Ensemble-based Uncertainty Quantification Method for Fractured Reservoirs

Omar Al-Hinai, Jing Ping, Mary F. Wheeler

Reservoir production management and optimization requires the characterization of the uncertainty in reservoir description. For fractured reservoirs, the connectivity of fracture distributions is crucial for predicting production characteristics. In this case, since the rock property fields are highly non-Gaussian, a method that combines vector-based level-set parameterization technique and ensemble Kalman filter (EnKF) or estimating fracture distributions is developed. The mimetic finite differences approach is utilized as forward model.

Mimetic finite differences approach

Modeling fluid flow through fracture networks is challenging due to the geometric characteristics of fractures. Subsurface fractures are thin inclusions with large surface areas that can intersect in random configurations. Using traditional hexahedral or tetrahedral mesh generation is not a tenable option, as it is difficult to maintain mesh quality and reasonable number elements.
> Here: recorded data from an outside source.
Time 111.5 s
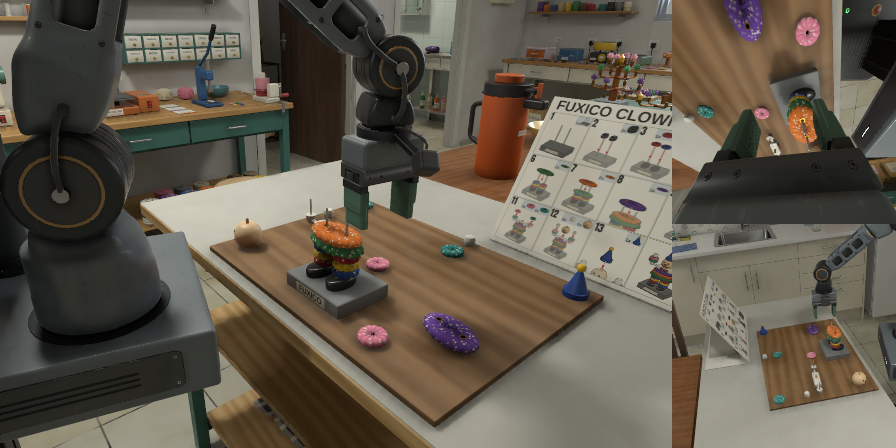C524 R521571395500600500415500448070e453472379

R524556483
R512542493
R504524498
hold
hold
In addition, the context of uncertainty quantification adds further challenges. Correctly sampling realizations requires the ability to select uniformly from the space of possible configurations. This means that a very large space of possible fracture configurations is to be modeled without user intervention.
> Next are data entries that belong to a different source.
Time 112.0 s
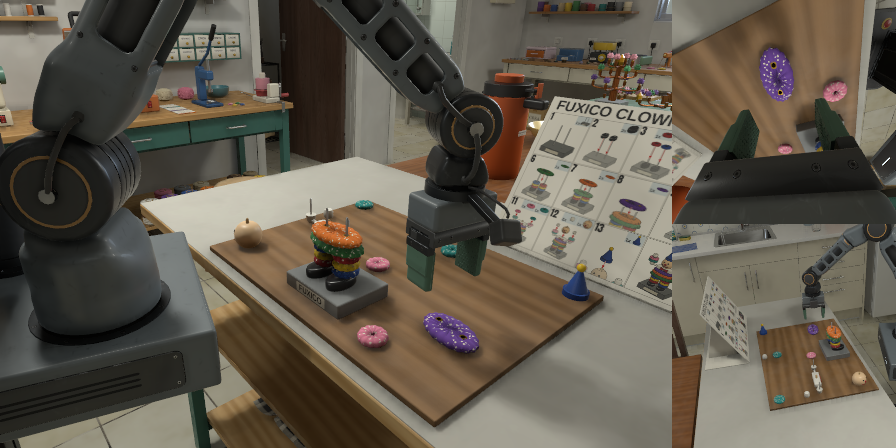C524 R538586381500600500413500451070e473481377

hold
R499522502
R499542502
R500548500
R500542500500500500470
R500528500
For these reasons, a different approach is needed. Our approach has been to circumvent traditional mesh generation by using methods that allow for general polyhedral elements. First, a baseline rectangular grid is generated over the computational domain. Then, using an in-house utility, simple polygon division operations incorporate the fracture into the mesh. The utility also allows for mesh quality enhancements through simple vertex shifting operations.  This produces a very fast and robust system for meshing complex fracture networks.
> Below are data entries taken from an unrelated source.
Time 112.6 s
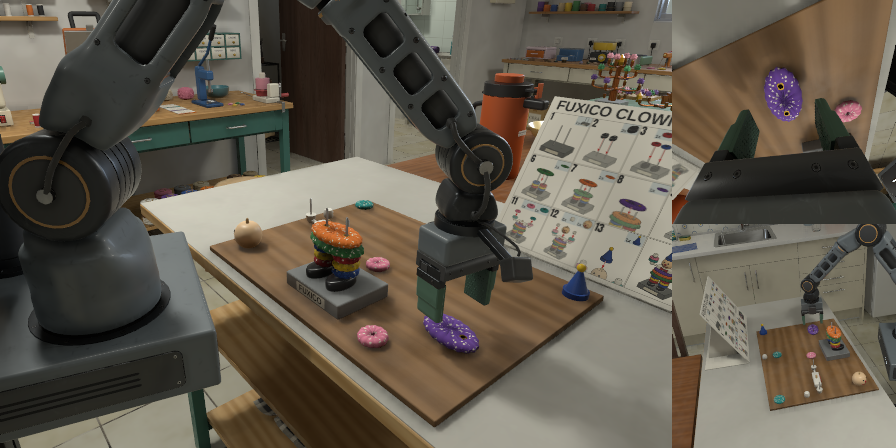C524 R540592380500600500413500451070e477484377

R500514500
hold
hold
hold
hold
The meshes are then passed into Mimpy for forward modeling of the two-phase fluid system. Mimpy is a open source three dimensional implementation for solving two-phase flow equations through porous media. Mimpy uses the Mimetic Finite Difference method, which is a conservative technique similar to the Mixed Finite Element method and the Finite Volume method.

Reference field for fractures and producers.

3D meshes

Parameterization using vector-based level-set method

For reservoirs with complex geology, a good estimation of the geological structures is very important for predicting and optimizing reservoir production. As the property fields of complex reservoirs are usually of bimodal or multimodal distributions, the Gaussian limitation is a major challenge for the application of the EnKF in the estimation of complex reservoirs [1, 2]. In order to improve the performance of the EnKF for highly non-Gaussian problems, we developed vector-based level-set parameterization method. The work is motivated by the method proposed in [3], in the sense that the level set function is applied as an indicator by which the facies fields can be transformed into smoother parameter fields. However, in the vector-based level set parameterization method, not only is the level set function used to describe the facies fields, a group of proper parameters combined with the level set function, which is called the parameter vector, is applied to depict complex shaped facies domains [4]. Compared to the original multimodal distributed parameters, the transformed parameters are in better agreement with the EnKF Gaussianity limitation, which can be updated using the standard EnKF. This approach is flexible. For different types of complex geology, different parameter vectors can be used to describe the features of the reservoirs appropriately.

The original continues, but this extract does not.